Intuition behind a counterexample to $|A+A|\leq |A-A|$, where $A$ is a finite set

Question

Define

$$A+A=\{a+b:a,b \in A\}, A-A = \{a-b:a,b \in A\}$$

Then prove or disprove the following

$$|A+A|\leq |A-A|$$

Intuitively, it should be true, as

$$a+b=b+a$$

$$a-b \neq b-a$$

However, I accidentally discovered the following counterexample by Conway proposed in 1969

$$A=\{1,2,3,5,8,9,13,15,16\}$$

where

$$A+A=\{2,3,...,32\}-\{27\}, |A+A|=30$$ $$A-A=\{-15,-14,...,15\}-\{\pm 9\}, |A-A|=29$$

Incredible! How did he come up with this? (Of course, I can do it using a computer program...)

Answer 1

Let me mention a general result: Theorem 4 in "Many Sets Have More Sums Than Differences" by Greg Martin and Kevin O'Bryant:

For every integer $x$, there is a set $A\subseteq\{0, 1,\dots , 17|x|\}$ with $|A+A|−|A−A|=x$.

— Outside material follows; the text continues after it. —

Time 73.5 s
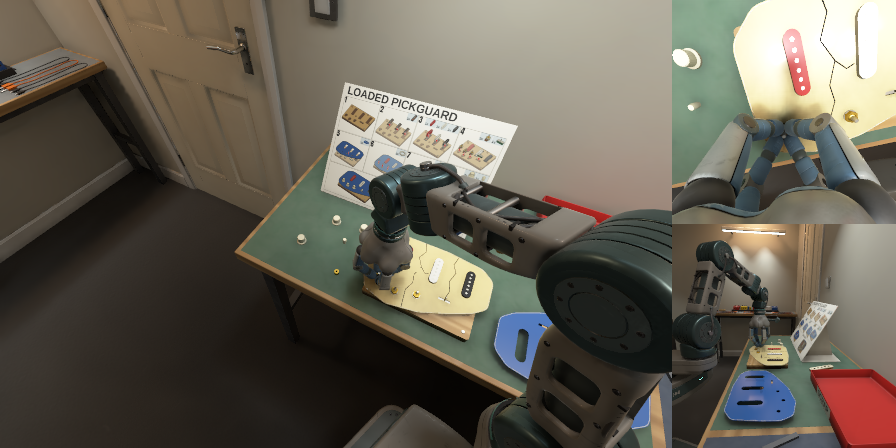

Its proof gives you an idea of how these sets can be obtained.

Note that for $x=1$, we have $A=\{0, 2, 3, 4, 7, 11, 12, 14\}$. Then $$A+A=\{0, 2, 3, 4, 5, 6, 7, 8, 9, 10, 11, 12, 13, 14, 15, 16, 17, 18, 19, 21, 22, 23, 24, 25, 26, 28\}$$ and $$A-A= \{-14, -12, -11, -10, -9, -8, -7, -5, -4, -3, -2, -1, 0, 1, 2, 3, 4, 5, 7, 8, 9, 10, 11, 12, 14\}.$$ Hence $|A+A|=26>25=|A-A|$.

For a generalization to abelian groups see "Sets with more sums than differences by Melvyn B.Nathanson.